With the introduction of the MacPlus and it's advanced (128k) ROM, some help was provided for programmers wanting to execute code with precise timing. One of the two timers in the Macintosh had been responsible for timing the disk drive. The new 800k sony disk mechanism did its own timing. Apple turned the use of that timer over to programmers. The original time manager, introduced at that time, gave programmers a safe method for using the built-in timers on the Macintosh logic board to execute a subroutine with some fixed delay, or to execute them repetitively at some fixed interval. And it queued timing tasks so multiple programs could use the timer.

The Time Manager

The original Macintosh design included two high resolution timers that could be used to interrupt the CPU. They were part of the Versatile Interface Adapter. Both timers could be loaded with a 16 bit value, and would count down to zero, at which time it could generate an interrupt. The clock generating the countdown signal for the VIA timers was the Enable Clock, which ran at 783.36 kHz (1/10 the processor clock) so counted down by one each 1.276 µs, and could schedule interrupts over a time span of about 83.6 ms. Timer 1 on VIA 1 was used to time sound generation. Starting with the Macintosh Plus and 512Ke timer 2 was available for use by the Time Manager. Later Macintosh models added a second VIA, and changed the way the Enable Clock worked, but the Time Manager kept using Timer 2 of VIA 1 and kept the 783.36 kHz countdown speed, independently of changes in processor speed. The Time Manager was originally written by Gary Davidian. It allowed a programmer to install an interrupt service routine into a queue, and then request that the routine would be run after a specified amount of time had passed. The queue could hold lots of routines, which could be installed by different programs, and they were stored in order of scheduled execution. The timer was set to expire at the time requested by the routine scheduled to run soonest. The original version had a minimum delay interval of 1 ms, i.e. the delay time was specified in milliseconds. Times were represented internally using a 36 bit number, so delays up to about 24.3 hours could be requested. In a later version, time delays could be specified in microseconds by entering a negative value for the delay. In that case, the maximum delay was about 35 minutes.
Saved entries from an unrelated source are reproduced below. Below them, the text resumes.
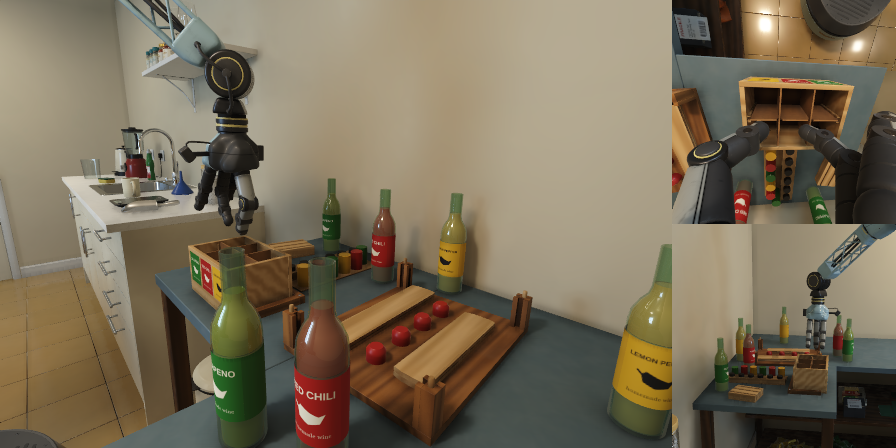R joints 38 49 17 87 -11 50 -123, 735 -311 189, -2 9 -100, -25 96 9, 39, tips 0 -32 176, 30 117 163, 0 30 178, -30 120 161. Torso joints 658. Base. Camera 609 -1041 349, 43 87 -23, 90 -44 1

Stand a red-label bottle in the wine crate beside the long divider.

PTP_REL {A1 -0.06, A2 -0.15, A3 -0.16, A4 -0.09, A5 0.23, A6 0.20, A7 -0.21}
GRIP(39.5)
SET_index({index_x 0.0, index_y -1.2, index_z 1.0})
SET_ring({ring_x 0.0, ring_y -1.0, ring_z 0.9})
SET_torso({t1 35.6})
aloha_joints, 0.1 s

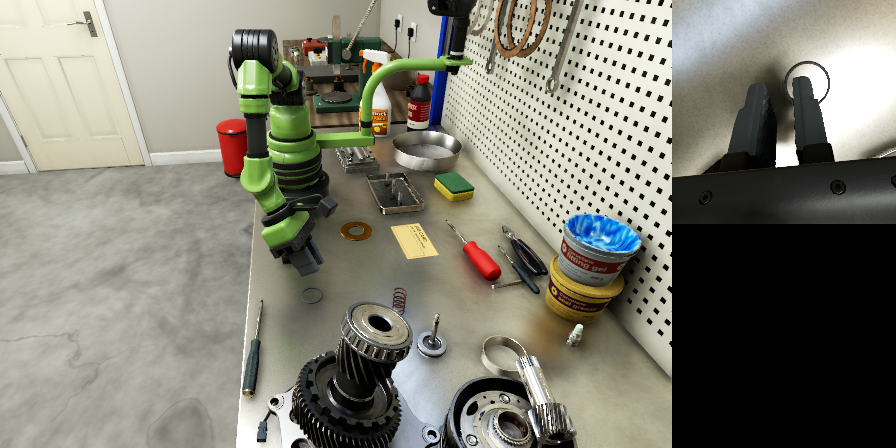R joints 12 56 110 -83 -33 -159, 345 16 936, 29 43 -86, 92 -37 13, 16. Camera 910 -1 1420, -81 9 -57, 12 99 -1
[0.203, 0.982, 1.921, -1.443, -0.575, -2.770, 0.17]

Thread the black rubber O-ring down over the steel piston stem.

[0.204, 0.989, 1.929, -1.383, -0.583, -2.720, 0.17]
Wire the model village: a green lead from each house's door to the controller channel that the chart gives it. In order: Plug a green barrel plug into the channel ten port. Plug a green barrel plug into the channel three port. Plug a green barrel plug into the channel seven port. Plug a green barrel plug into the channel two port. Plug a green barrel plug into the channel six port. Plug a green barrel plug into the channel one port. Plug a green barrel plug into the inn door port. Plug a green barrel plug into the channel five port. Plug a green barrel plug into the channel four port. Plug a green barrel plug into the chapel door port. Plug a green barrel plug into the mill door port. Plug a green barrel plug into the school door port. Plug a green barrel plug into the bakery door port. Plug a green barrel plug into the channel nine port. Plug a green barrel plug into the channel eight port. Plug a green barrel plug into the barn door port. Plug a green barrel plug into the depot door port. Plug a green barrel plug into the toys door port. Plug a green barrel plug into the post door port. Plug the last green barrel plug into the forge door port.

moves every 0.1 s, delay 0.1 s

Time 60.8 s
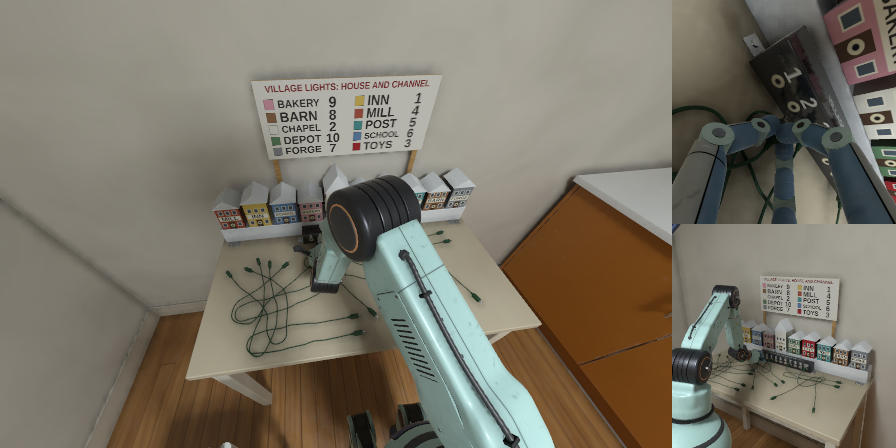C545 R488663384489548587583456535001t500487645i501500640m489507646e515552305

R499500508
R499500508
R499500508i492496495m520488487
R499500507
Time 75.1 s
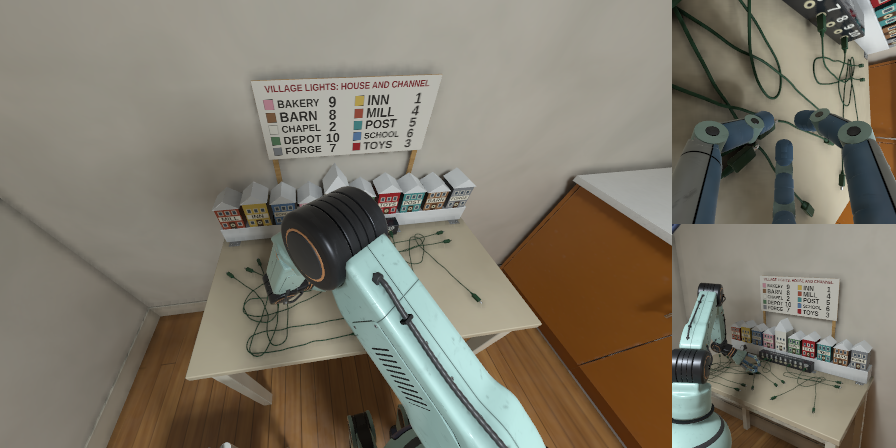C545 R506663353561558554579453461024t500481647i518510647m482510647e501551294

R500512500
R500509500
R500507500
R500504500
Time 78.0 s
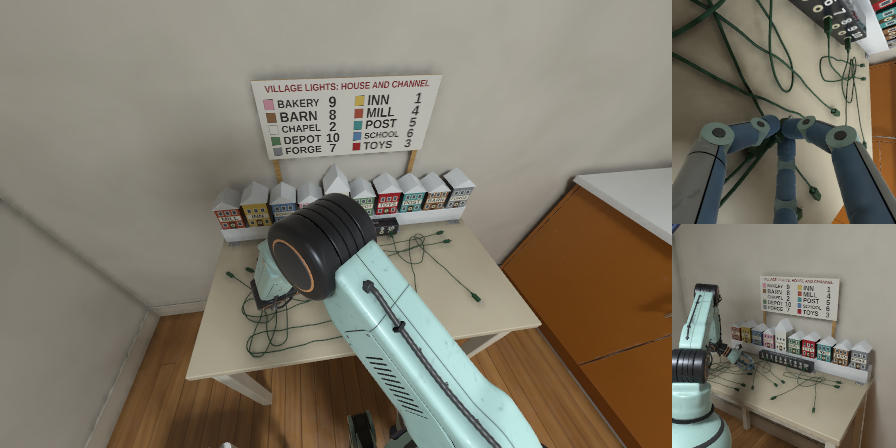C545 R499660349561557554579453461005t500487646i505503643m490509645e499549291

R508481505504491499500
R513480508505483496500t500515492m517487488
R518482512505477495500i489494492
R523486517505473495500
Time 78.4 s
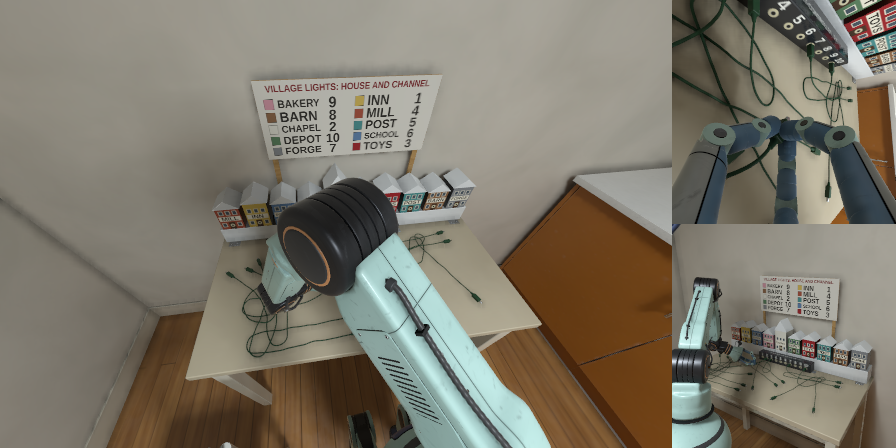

Of course, executing the code to set up a timed execution took some time, and the Time Manager had to subtract that from the delay. This was not designed with Quicktime in mind. For Quicktime, an additional modification was made to prevent accumulation of delays caused by reinstallation of repetitive timed events after each delay expires, as occur in playing video frames. In the Quicktime-era version of the Time Manager, super-simple repetitive tasks could be reliably timed to occur at astonishingly brief delays (20 µs). Other popular brands of personal computer had no comparable support for precise timing of code execution.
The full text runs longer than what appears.